Cash Register 1 test wont pass

Tell us what’s happening:

hi there! Im having a problem passing one of the provided test cases, even though the console.log() shows, what seems to be, the exact return object as shown in the FCC examples.
test input: checkCashRegister(3.26, 100, [[“PENNY”, 1.01], [“NICKEL”, 2.05], [“DIME”, 3.1], [“QUARTER”, 4.25], [“ONE”, 90], [“FIVE”, 55], [“TEN”, 20], [“TWENTY”, 60], [“ONE HUNDRED”, 100]])

expected output: {status: “OPEN”, change: [[“TWENTY”, 60], [“TEN”, 20], [“FIVE”, 15], [“ONE”, 1], [“QUARTER”, 0.5], [“DIME”, 0.2], [“PENNY”, 0.04]]}

my console output: {status: “OPEN”, change: Array[7]->7xArray[2]]}, then when I look at the values inside the inner array they seem to be the same as in the expected output…

I googled and googled and all I could find were people having issues after forgetting to round up the change.

Your code so far


var moniez = [
	{ denom: "PENNY", 	value: 0.01 },
	{ denom: "NICKEL", 	value: 0.05 },
	{ denom: "DIME", 	value: 0.10 },
	{ denom: "QUARTER", value: 0.25 },
	{ denom: "ONE",		value: 1.00 },
	{ denom: "FIVE", 	value: 5.00 },
	{ denom: "TEN", 	value: 10.00 },
	{ denom: "TWENTY", 	value: 20.00 },
	{ denom: "ONE HUNDRED", value: 100.00 }
];

function checkCashRegister(price, cash, cid) {
  var change = cash - price;
  // total cash in the drawer
  var cid_tot = Number(cid.reduce((a, c) => { a += c[1]; return a }, 0.0).toFixed(2));
  if (cid_tot < change) {
  	return {status: "INSUFFICIENT_FUNDS", change: []};
  }
  else if (cid_tot === change) {
  	return {status: "CLOSED", change: cid};
  }
  
  cid = cid.reverse();
  moniez = moniez.reverse();
  var ans = moniez.reduce((agg, curr, idx) => {
  	if (change >= curr.value) {
  		let tot_paid = 0;
  		while (change >= curr.value && cid[idx][1] > 0) {
  			tot_paid += curr.value;
  			change -= curr.value;
  			cid[idx][1] -= curr.value;
  			change = Math.round(change * 100)/100;
  		}
  		agg.push([curr.denom, tot_paid]);
  		return agg;
  	}
  	else {
  		return agg;
  	}
  }, []);

  return ans.length > 0 && change === 0 ? {status: "OPEN", change: ans} : {status: "INSUFFICIENT_FUNDS", change: []};
}

// Example cash-in-drawer array:
// [["PENNY", 1.01],
// ["NICKEL", 2.05],
// ["DIME", 3.1],
// ["QUARTER", 4.25],
// ["ONE", 90],
// ["FIVE", 55],
// ["TEN", 20],
// ["TWENTY", 60],
// ["ONE HUNDRED", 100]]

checkCashRegister(3.26, 100, [["PENNY", 1.01], ["NICKEL", 2.05], ["DIME", 3.1], ["QUARTER", 4.25], ["ONE", 90], ["FIVE", 55], ["TEN", 20], ["TWENTY", 60], ["ONE HUNDRED", 100]]) ;

Your browser information:

User Agent is: Mozilla/5.0 (Windows NT 5.1; rv:52.0) Gecko/20100101 Firefox/52.0.

Link to the challenge:
https://learn.freecodecamp.org/javascript-algorithms-and-data-structures/javascript-algorithms-and-data-structures-projects/cash-register/

I believe your code is breaking the test in the wrong place than is being shown, because you’re doing floating point math.

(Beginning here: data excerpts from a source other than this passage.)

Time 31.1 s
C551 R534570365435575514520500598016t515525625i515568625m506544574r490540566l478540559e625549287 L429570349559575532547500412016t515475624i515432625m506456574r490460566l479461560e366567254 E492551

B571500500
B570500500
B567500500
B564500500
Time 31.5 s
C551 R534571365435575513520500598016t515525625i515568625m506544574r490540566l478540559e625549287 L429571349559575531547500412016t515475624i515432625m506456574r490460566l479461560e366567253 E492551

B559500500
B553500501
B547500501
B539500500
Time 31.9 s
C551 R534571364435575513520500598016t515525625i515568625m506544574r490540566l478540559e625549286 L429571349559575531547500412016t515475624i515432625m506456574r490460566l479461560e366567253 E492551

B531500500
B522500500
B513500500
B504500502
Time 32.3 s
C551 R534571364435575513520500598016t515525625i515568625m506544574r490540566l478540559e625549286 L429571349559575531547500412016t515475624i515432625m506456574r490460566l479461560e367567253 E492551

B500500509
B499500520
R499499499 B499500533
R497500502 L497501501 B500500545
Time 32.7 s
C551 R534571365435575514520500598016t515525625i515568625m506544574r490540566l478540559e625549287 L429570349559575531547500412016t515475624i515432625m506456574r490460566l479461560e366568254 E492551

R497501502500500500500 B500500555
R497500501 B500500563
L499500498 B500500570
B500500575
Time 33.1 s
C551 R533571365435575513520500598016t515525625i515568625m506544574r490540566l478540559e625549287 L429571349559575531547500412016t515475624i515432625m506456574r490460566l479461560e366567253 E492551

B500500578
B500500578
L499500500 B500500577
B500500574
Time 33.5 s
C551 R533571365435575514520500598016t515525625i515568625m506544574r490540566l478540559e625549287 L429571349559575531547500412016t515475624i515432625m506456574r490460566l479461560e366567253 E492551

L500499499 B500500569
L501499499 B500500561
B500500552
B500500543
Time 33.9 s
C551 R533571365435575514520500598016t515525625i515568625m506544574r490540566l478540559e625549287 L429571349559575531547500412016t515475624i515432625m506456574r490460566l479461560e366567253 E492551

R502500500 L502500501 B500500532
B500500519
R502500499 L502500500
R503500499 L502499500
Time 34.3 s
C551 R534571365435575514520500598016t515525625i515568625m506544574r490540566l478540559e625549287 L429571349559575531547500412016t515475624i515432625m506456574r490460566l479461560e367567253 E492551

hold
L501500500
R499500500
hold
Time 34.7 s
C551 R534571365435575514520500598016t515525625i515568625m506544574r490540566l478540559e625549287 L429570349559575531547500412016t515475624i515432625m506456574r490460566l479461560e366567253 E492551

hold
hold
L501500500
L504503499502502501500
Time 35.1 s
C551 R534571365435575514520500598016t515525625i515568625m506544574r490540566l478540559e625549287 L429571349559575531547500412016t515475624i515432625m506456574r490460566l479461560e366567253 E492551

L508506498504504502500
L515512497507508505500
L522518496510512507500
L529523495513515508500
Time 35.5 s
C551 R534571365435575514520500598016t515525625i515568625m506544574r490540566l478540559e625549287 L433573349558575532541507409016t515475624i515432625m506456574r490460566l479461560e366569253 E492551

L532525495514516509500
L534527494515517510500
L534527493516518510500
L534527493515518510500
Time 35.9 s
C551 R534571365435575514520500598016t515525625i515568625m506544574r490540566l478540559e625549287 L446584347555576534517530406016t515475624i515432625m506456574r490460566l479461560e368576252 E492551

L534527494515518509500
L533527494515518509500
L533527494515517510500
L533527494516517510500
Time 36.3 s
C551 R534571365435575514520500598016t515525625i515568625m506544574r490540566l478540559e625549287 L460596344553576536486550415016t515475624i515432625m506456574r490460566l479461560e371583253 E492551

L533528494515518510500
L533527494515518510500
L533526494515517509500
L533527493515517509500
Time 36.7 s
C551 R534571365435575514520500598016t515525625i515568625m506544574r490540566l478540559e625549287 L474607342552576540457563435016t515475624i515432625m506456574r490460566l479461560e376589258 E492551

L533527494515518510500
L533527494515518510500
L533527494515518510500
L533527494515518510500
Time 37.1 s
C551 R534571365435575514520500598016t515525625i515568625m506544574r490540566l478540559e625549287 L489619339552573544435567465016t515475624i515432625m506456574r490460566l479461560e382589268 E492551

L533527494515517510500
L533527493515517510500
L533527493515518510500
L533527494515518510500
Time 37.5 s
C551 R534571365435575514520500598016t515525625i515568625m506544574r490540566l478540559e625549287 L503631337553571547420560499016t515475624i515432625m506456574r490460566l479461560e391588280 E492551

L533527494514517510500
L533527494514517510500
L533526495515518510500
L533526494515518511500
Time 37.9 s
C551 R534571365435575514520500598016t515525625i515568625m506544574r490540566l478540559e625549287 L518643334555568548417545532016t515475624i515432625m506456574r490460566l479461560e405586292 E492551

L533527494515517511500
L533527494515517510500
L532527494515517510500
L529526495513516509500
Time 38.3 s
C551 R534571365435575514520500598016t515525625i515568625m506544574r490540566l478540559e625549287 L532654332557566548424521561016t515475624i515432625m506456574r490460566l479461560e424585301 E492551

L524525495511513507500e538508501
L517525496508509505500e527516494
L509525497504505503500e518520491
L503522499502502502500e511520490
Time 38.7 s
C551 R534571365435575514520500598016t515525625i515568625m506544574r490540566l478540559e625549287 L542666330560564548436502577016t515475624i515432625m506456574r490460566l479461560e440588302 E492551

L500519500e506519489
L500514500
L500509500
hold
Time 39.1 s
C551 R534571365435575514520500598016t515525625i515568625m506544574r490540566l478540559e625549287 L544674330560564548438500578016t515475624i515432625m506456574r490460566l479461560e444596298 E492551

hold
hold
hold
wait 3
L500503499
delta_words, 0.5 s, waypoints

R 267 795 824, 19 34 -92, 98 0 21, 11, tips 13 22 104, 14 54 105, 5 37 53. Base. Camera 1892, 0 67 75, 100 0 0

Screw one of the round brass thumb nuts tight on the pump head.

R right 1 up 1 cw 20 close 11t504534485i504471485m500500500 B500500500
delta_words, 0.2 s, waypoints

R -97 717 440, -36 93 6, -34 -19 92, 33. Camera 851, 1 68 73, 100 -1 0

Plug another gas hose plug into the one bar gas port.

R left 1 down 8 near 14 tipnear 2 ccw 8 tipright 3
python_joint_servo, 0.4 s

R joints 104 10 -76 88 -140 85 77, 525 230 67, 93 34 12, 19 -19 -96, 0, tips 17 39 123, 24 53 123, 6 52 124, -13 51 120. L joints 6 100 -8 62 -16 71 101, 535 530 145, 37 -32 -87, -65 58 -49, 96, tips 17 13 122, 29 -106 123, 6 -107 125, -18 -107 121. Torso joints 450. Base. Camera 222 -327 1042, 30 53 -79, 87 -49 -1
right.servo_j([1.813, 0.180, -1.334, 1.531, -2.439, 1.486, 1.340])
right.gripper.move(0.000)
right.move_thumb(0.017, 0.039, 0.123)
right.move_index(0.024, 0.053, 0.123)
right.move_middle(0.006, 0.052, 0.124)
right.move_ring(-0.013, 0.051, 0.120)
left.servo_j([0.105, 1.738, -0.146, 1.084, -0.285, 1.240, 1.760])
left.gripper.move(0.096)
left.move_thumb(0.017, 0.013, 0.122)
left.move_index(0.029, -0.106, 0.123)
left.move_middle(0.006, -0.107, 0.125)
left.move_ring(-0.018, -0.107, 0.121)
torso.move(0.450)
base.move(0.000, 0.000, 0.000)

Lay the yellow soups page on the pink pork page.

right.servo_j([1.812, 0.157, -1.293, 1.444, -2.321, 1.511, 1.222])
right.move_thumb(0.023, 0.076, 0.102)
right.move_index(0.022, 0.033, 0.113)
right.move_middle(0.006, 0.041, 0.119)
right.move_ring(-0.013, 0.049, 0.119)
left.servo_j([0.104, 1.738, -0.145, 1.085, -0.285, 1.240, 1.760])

Take a look at the screenshot below of a console statement using these arguments

checkCashRegister(19.5, 20, [["PENNY", 1.01], ["NICKEL", 2.05], ["DIME", 3.1], ["QUARTER", 4.25], ["ONE", 90], ["FIVE", 55], ["TEN", 20], ["TWENTY", 60], ["ONE HUNDRED", 100]])

The first result is the result of calling the function manually within your code. The second is the result received when your code is being tested. The answers should be the same, but they’re not. And the first is correct, while the second isn’t.

08

Somehow this is causing the next test to fail. If you comment out the function call inside your code, you’ll see this result.

I’d suggest not doing floating point math – which has weird bugs in any language, and converting all denominations into the lowest common denominator.

You could only do floating point math with specialized libraries that gracefully handle these type of edge cases.

I could also be wrong and it’s not a floating point math bug. But my instincts tell me that it will resolve your bug.

yup… when I console.log() the checkCashRegister function call directly in the Chrome DevTools it shows the second result, thanks!